Euphorie auf dem Kiez

Eine geradezu sensationelle Entwicklung schon genommen hat dagegen der Kiezclub. Saisonübergreifend ist St. Pauli (75 Punkte aus 40 Spielen) als punktbester Zweitligist 2021 in der Liga von Rang 17 auf eins durchmarschiert und steht im Pokal erstmals seit 2006 wieder im Viertelfinale. Das spült auch 1,004 Millionen Euro zusätzlich in die Vereinskasse. «Ich bin mega-stolz auf die Jungs. Sie haben es super gemacht, genau wie wir es uns vorgenommen haben», jubelte Coach Timo Schultz, der vor 16 Jahren als Kicker beim Halbfinaleinzug dabei war.

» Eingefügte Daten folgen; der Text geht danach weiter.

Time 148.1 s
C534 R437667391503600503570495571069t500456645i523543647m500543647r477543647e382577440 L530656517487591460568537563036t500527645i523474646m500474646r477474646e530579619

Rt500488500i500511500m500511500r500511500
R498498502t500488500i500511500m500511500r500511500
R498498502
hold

Im Gegensatz zum BVB waren die Kiezkicker sofort hellwach. Der Treffer von Etienne Amenyido (4. Minute) und das Eigentor von Axel Witsel (40./Eigentor) fielen zudem zu günstigen Zeitpunkten. Der Ehrentreffer durch den mit untergegangenen Erling Haaland (58./Handelfmeter) war wie die BVB-Leistung zu wenig. Vielsagend ist auch dies: St. Paulis Kicker waren vier Kilometer mehr unterwegs als der Favorit – und stimmten sich mit dem Pokal-Coup auf das am Freitag anstehende Hamburger Stadtderby beim HSV ein. «Die Jungs sollen auch feiern, aber erst einmal geht es mit Volldampf ins Derby», meinte Schulz. Danach, in der punktspielfreien Woche, «werde ich ihnen Gelegenheit genug zum Feiern geben», versprach der Coach.